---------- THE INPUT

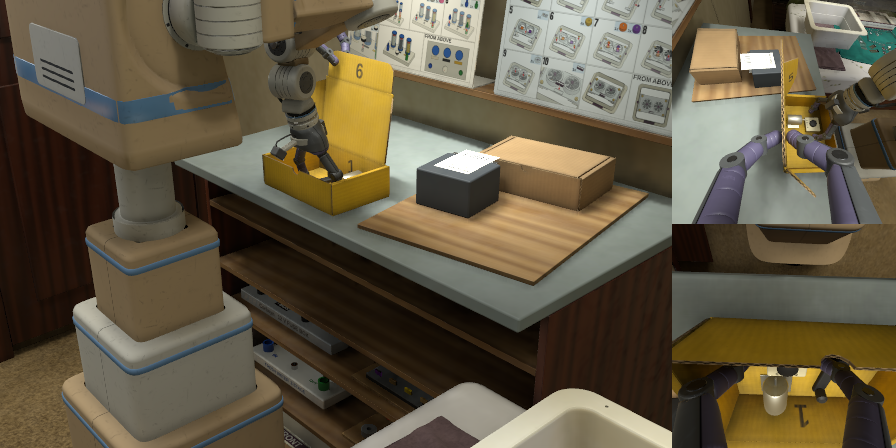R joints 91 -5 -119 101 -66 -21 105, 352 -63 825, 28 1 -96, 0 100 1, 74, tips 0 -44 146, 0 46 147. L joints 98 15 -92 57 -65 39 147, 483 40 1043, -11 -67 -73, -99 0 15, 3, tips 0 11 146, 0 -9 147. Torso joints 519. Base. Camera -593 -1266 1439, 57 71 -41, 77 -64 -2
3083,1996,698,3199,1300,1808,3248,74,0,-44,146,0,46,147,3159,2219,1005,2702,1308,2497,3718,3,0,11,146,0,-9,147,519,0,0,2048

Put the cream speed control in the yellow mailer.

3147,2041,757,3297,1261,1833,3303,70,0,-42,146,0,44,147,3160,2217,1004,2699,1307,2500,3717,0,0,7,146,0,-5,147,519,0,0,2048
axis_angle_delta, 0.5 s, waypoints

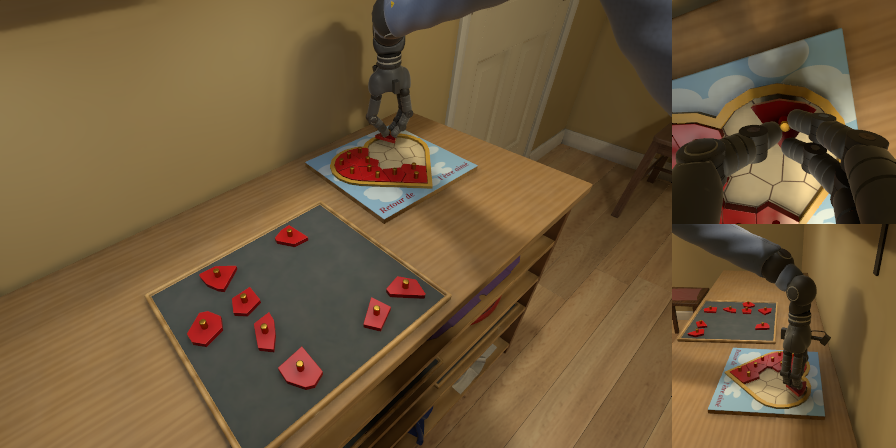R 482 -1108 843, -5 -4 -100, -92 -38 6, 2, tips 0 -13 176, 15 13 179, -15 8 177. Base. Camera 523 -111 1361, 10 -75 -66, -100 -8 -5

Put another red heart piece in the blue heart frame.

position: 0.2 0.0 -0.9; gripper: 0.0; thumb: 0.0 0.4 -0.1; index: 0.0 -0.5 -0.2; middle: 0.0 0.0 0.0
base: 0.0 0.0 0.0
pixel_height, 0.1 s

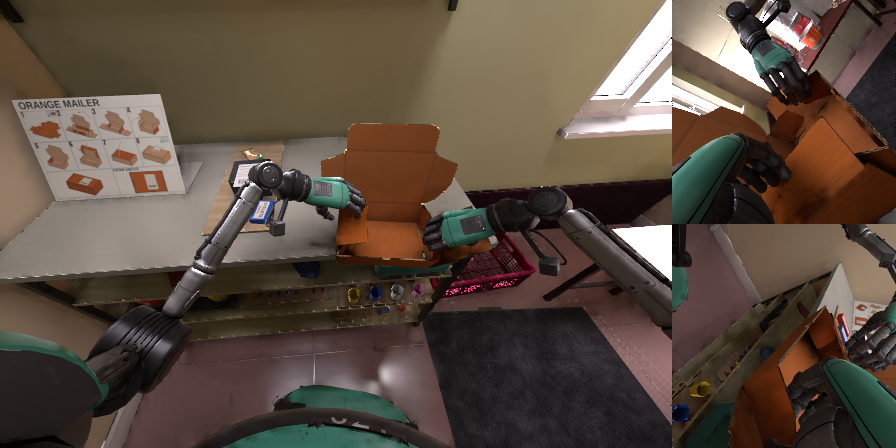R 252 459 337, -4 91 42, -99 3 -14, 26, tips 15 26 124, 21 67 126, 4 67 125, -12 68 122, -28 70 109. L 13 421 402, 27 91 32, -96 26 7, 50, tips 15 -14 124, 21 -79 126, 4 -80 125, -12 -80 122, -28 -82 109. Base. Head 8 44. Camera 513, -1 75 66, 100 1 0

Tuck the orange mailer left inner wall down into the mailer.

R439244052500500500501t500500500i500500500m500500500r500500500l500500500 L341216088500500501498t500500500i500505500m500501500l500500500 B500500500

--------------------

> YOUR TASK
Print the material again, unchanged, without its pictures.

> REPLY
R joints 91 -5 -119 101 -66 -21 105, 352 -63 825, 28 1 -96, 0 100 1, 74, tips 0 -44 146, 0 46 147. L joints 98 15 -92 57 -65 39 147, 483 40 1043, -11 -67 -73, -99 0 15, 3, tips 0 11 146, 0 -9 147. Torso joints 519. Base. Camera -593 -1266 1439, 57 71 -41, 77 -64 -2
3083,1996,698,3199,1300,1808,3248,74,0,-44,146,0,46,147,3159,2219,1005,2702,1308,2497,3718,3,0,11,146,0,-9,147,519,0,0,2048

Put the cream speed control in the yellow mailer.

3147,2041,757,3297,1261,1833,3303,70,0,-42,146,0,44,147,3160,2217,1004,2699,1307,2500,3717,0,0,7,146,0,-5,147,519,0,0,2048
axis_angle_delta, 0.5 s, waypoints

R 482 -1108 843, -5 -4 -100, -92 -38 6, 2, tips 0 -13 176, 15 13 179, -15 8 177. Base. Camera 523 -111 1361, 10 -75 -66, -100 -8 -5

Put another red heart piece in the blue heart frame.

position: 0.2 0.0 -0.9; gripper: 0.0; thumb: 0.0 0.4 -0.1; index: 0.0 -0.5 -0.2; middle: 0.0 0.0 0.0
base: 0.0 0.0 0.0
pixel_height, 0.1 s

R 252 459 337, -4 91 42, -99 3 -14, 26, tips 15 26 124, 21 67 126, 4 67 125, -12 68 122, -28 70 109. L 13 421 402, 27 91 32, -96 26 7, 50, tips 15 -14 124, 21 -79 126, 4 -80 125, -12 -80 122, -28 -82 109. Base. Head 8 44. Camera 513, -1 75 66, 100 1 0

Tuck the orange mailer left inner wall down into the mailer.

R439244052500500500501t500500500i500500500m500500500r500500500l500500500 L341216088500500501498t500500500i500505500m500501500l500500500 B500500500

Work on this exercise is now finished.